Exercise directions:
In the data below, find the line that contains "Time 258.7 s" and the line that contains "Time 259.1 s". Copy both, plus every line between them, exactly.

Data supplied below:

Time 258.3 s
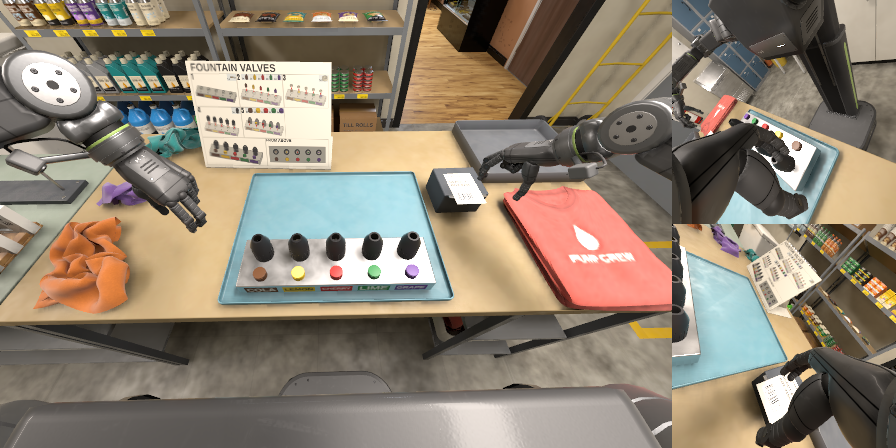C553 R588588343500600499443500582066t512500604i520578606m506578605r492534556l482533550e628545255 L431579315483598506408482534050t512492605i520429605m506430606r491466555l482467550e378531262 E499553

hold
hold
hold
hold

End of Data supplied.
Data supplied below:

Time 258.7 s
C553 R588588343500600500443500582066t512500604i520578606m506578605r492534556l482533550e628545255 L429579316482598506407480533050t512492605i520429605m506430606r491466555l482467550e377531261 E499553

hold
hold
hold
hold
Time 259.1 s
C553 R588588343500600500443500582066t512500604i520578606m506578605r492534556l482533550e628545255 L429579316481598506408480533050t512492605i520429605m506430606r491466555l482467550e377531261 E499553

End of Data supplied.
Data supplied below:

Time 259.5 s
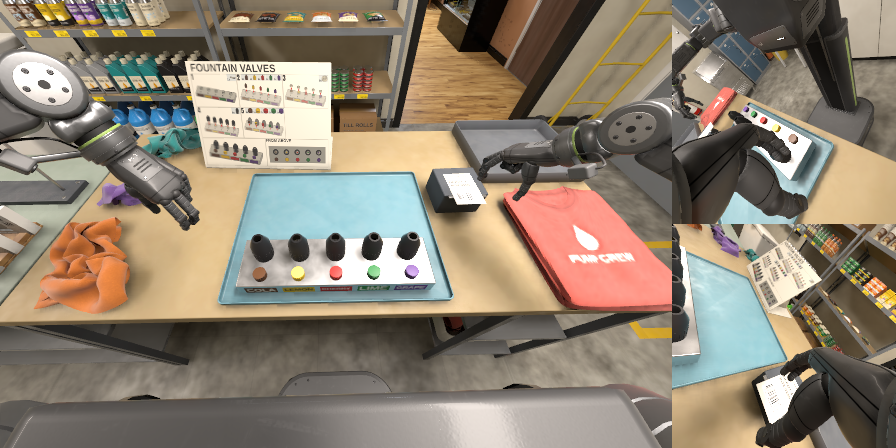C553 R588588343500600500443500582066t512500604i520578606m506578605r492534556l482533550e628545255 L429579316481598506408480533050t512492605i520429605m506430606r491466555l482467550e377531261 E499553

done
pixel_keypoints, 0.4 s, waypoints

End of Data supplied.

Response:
Time 258.7 s
C553 R588588343500600500443500582066t512500604i520578606m506578605r492534556l482533550e628545255 L429579316482598506407480533050t512492605i520429605m506430606r491466555l482467550e377531261 E499553

hold
hold
hold
hold
Time 259.1 s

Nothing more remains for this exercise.